Plus: 11 ideas for making a good school great.
The open house at our son Jack's prospective kindergarten left us . . . "underwhelmed" might be the kindest way to put it. Lord knows teachers have it hard enough, and administrators do the best they can on hacked budgets, but as the parents of a fledgling grade schooler you want to walk away from that first visit thinking, "I love this place!" We couldn't pretend. When we bought our house we were told that the reason property values were so low had much to do with the uneven quality of the town's schools. Now we knew just how much.
At the time, we rationalized. "It's only kindergarten, let's try it for a year." But are there really any throwaway years where education is concerned? And kindergarten, a child's initiation into the world of formal learning, seemed crucial to helping our son get off to a good start, rather than stumble out of the gate.
The search for the perfect kindergarten
By then it was early August, and we really had to scramble. We crammed in as much research as we could, and in the end decided our perfect school would combine elements of several early childhood philosophies. We liked the way Waldorf schools, based on the educational theories of Rudolf Steiner, emphasized immersion in the physical world, teaching about nature and using nature to teach about everything else. We knew that Jack, our little worm-whisperer, would thrive in such a setting.
We also admired the Reggio Emilia approach, which pays close attention to a kid's natural affinities and energetically plays off them with songs, games, creative play, and so on; Jack's preschool had a Reggio Emilia bent and it really worked for him. His fascination with bugs, for example, led to a series of lessons on insects and the creation of pipe-cleaner spiders.

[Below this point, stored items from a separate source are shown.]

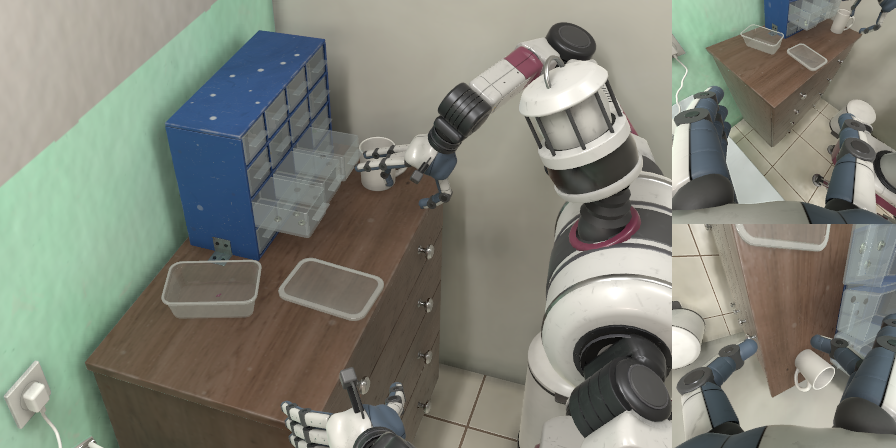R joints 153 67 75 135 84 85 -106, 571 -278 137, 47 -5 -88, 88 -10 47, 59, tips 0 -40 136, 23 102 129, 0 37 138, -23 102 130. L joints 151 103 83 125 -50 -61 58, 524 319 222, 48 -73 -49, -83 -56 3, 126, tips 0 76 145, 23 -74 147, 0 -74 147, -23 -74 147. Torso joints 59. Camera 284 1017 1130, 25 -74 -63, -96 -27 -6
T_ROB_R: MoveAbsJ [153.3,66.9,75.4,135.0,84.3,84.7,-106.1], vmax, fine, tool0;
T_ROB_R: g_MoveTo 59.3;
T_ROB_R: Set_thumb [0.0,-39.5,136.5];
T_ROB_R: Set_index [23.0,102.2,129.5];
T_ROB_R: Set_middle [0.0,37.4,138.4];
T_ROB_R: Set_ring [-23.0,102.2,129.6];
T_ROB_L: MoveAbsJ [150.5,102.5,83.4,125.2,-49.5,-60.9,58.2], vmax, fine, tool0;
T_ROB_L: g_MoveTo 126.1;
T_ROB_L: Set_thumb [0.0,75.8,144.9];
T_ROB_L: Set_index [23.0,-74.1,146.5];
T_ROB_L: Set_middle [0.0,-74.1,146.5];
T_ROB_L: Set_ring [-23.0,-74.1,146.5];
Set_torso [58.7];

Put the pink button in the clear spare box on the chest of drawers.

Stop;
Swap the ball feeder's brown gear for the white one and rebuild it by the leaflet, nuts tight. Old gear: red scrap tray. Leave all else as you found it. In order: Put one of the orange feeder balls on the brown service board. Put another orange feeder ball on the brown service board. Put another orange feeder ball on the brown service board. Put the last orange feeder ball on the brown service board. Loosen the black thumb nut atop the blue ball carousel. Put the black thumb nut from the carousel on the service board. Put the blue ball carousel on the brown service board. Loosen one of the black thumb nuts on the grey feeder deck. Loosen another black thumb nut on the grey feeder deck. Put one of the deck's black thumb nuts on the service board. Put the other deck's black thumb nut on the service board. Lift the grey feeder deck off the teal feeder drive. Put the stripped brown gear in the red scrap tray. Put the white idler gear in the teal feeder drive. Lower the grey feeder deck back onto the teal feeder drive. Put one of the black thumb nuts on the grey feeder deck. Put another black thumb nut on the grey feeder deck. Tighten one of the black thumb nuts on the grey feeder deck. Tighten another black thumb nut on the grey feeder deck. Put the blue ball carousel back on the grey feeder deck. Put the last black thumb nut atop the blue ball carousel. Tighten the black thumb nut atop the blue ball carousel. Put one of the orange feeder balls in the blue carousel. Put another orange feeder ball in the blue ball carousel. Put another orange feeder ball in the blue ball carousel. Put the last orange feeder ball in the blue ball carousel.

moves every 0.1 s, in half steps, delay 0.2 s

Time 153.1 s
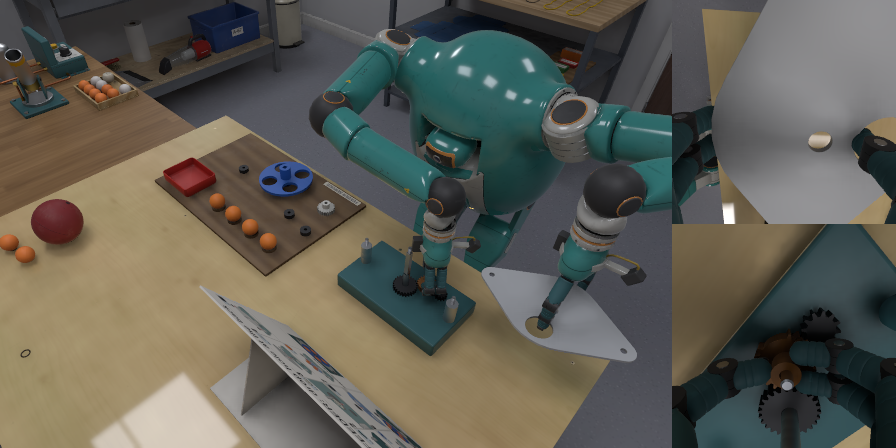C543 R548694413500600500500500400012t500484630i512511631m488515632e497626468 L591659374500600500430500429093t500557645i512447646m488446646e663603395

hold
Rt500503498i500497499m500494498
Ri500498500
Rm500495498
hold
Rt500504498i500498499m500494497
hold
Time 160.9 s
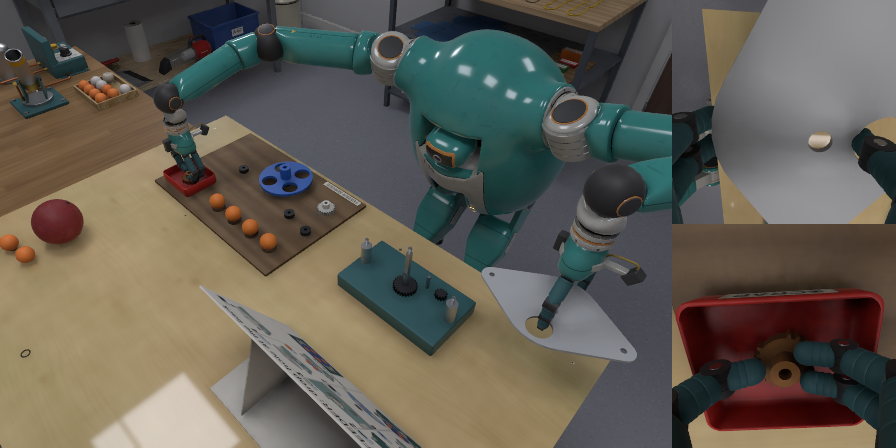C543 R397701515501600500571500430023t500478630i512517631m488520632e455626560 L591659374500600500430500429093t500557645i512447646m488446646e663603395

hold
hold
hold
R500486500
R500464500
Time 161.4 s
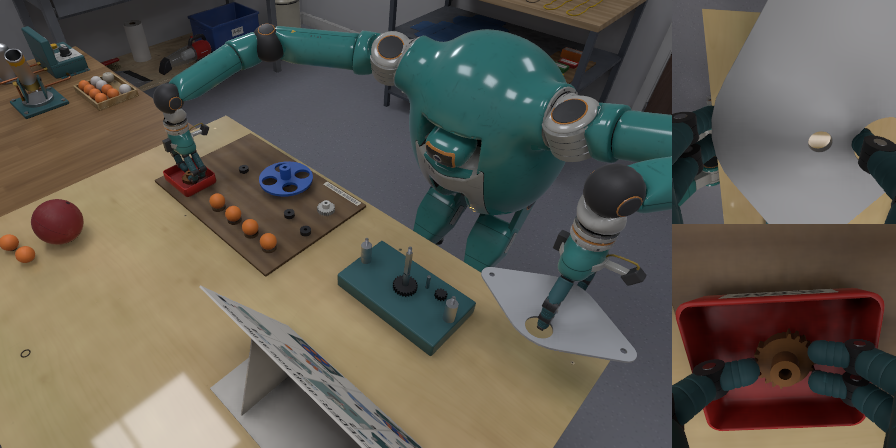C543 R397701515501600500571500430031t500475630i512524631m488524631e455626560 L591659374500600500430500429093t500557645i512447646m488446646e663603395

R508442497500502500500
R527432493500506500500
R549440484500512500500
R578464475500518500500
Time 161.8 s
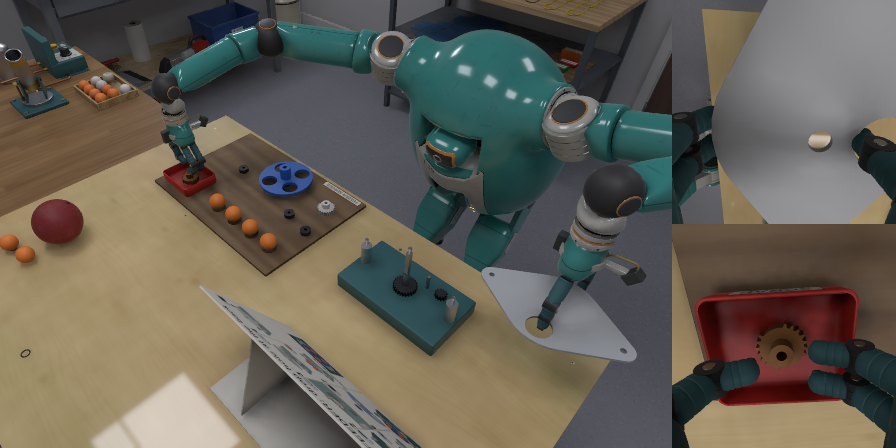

Then there's our local Montessori school, which allows children to develop at their own speed, letting kids of mixed ages study and learn together. This seemed particularly right for our son, who both looks up to older boys and shows a great natural compassion for younger kids. We'd heard of schools where administrators boast, "We teach our kids in kindergarten what other schools teach in third grade," and thought that absurd. We didn't want to rush the academics. In contrast, we liked the didactic materials that the Montessori schools use, the simple blocks and beads and wooden forms, and how children use the materials to cultivate critical thinking. (Maria Montessori was an Italian psychologist whose methods were originally designed to foster the cognitive development of mentally handicapped children.)
The beauty and simplicity of the Reggio Emilia and Montessori classrooms also drew us in. The public school classroom we'd visited, the one that left us underwhelmed, was cluttered, all four walls papered baseboard to crown molding with flash cards, letters both block and cursive, numbers, shapes, colors, names, dates, maps, and posters of animals and presidents and flags, distractions everywhere you looked.
I went online, looking for our dream school. I expected it would be beyond the Boolean capacities of my search engine. To my surprise, I found the perfect kindergarten, one that combines all of the elements we were looking for. That was the good news. The bad news was, if Jack was to attend this ideal kindergarten, we were going to need a time machine, seeing as it existed in 1837.
It turns out all the best parts of the well-known pedagogies now in use in private and public elementary schools share a common ancestor: a forgotten German educator named Friedrich Froebel (pronounced FRUR-bull), the man who invented kindergarten and, with it, the concept of early childhood education nearly 175 years ago.